Ровный голос эксперта звучит значительно, весомо падают в переполненный зал слова. Сложные медицинские термины, формулы крови, методика исследования… Вот и главное: вывод.
Итак, на гребешке кастета кровь человека.
Происхождение ее от убитого Шишкова и от Реутова исключается. Зато она может принадлежать подсудимому Юрию Сумину!
Сумин не выдерживает все же, вскакивает и вскрикивает отчаянно:
— Вот видите! А меня слушать не хотели, слушать даже!
— Сумин, Сумин, — пришлось мне урезонивать подсудимого, — во-первых, не нарушайте порядок, во-вторых, мы слушали вас внимательно. И выслушаем еще.
Сумин покорно кивает, садится в своей загородке, но голову уже не опускает, часто-часто взмахивает длиннющими ресницами, вытягивает шею, чтобы лучше видеть все из-за высокой деревянной планки.
Вопросов к эксперту не поступило, женщина просит освободить ее от дальнейшего участия в процессе и, получив разрешение, уходит.
Вот теперь послушаем Сумина. Глаза его внимательно следят за мною. Он ждет, готовый вскочить по первому же знаку. Хочет говорить, рассказать что-то очень для него важное. Потому-то так тревожны и умоляющи огромные глаза и трепещут диковинные ресницы, словно боясь закрыться и пропустить ответственный миг откровенности.

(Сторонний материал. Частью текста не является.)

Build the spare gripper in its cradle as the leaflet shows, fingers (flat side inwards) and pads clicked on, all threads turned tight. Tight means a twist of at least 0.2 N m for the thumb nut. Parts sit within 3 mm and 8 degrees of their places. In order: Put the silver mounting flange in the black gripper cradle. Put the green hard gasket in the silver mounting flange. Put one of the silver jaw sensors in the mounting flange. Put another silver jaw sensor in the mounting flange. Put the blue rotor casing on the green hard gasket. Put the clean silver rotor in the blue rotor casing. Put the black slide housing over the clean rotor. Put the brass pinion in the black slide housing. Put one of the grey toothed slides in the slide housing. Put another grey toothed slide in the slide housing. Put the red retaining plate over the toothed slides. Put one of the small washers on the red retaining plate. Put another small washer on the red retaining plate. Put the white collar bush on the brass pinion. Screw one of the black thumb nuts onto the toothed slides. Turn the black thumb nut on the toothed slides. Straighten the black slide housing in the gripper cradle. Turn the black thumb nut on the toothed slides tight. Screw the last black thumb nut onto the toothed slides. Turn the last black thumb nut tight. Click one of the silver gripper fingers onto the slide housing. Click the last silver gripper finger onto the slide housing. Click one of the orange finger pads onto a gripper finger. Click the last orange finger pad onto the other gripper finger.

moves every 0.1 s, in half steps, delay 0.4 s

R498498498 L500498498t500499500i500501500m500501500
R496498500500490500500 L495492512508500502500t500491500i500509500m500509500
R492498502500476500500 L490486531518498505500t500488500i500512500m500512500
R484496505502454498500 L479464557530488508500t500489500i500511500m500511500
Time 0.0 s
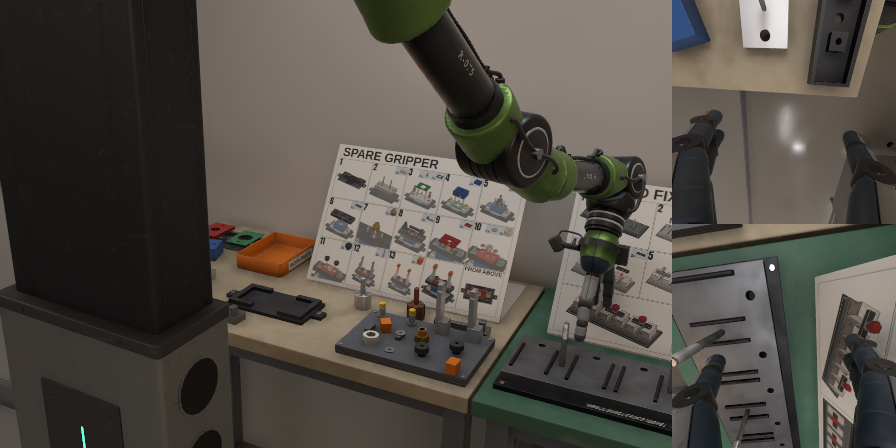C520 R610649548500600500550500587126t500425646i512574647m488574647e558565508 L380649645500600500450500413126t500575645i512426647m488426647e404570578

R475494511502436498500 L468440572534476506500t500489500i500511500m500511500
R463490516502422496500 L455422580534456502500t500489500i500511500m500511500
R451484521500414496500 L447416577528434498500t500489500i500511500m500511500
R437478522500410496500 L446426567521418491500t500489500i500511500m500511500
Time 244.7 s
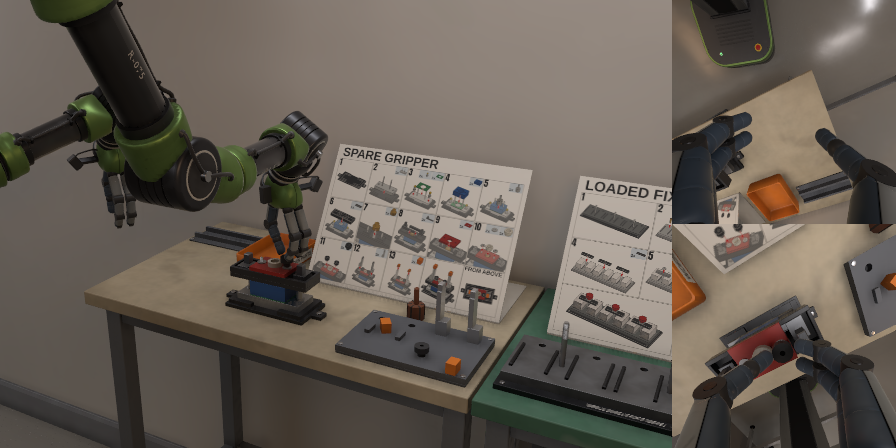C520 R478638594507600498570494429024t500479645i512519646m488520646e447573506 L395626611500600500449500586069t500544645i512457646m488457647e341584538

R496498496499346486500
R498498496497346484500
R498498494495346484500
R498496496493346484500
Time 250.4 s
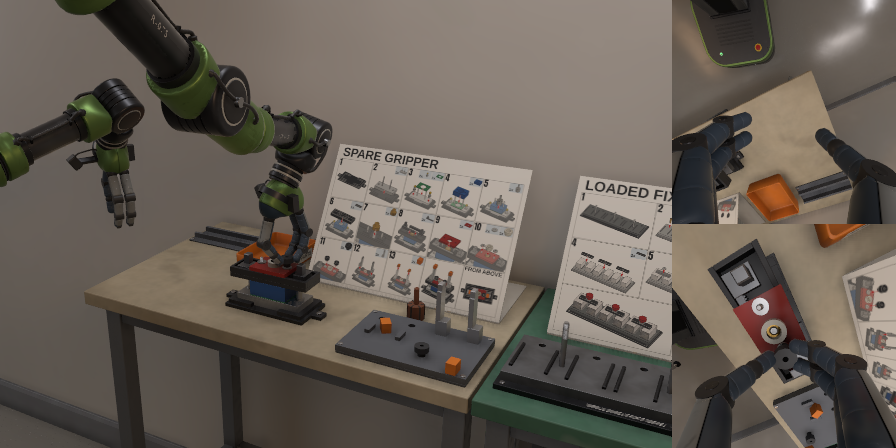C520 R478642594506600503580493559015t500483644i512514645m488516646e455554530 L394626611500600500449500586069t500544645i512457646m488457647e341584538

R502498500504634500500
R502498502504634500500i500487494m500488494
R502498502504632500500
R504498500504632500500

— Пожалуйста, Сумин, что вы хотели сообщить суду? Голос парня дрожит и срывается.
— Сообщить… Я хочу… что я пережил… Что передумал, как казнил себя — вот что я хочу сообщить. Почему меня назвали убийцей? Мне больно, страшно, что от моей руки погиб человек… Но что я должен был делать? Кто мне ответит? Следователя спросил, Иванова. Тот пригвоздил: убийца, говорит, ты. А разве я хотел убивать? Словам моим не верили, ни единому слову, кроме того, что я убил. Разобраться почему, разве это не важно? Иванов мне сказал: отвечай за пролитую кровь. Согласен, судите меня, но и рассудите тоже, по справедливости рассудите, прошу вас, умоляю просто. Это не только для меня важно, для всех! Для них вон, хотя бы…
Сумин показал рукой в зал, где сидели притихшие люди.
И я подумала: правда твоя, Сумин. Разобраться важно для всех. От того, какое решение мы примем, будет зависеть позиция многих. И тех, что сидят в зале. И тех, кто узнает о приговоре потом. И судебная практика, наконец. Тоже немаловажно. Как там: "Пусть знают подонки…”
Да, пусть знают: мы будем защищаться. Жизнь, честь и достоинство — главные ценности, равнозначные, будем защищать. Будем! Однако уже защищаться тоже надо умеючи.
— Подсудимый Сумин, — говорю как можно строже, — почему вы в начале судебного следствия отказались давать показания?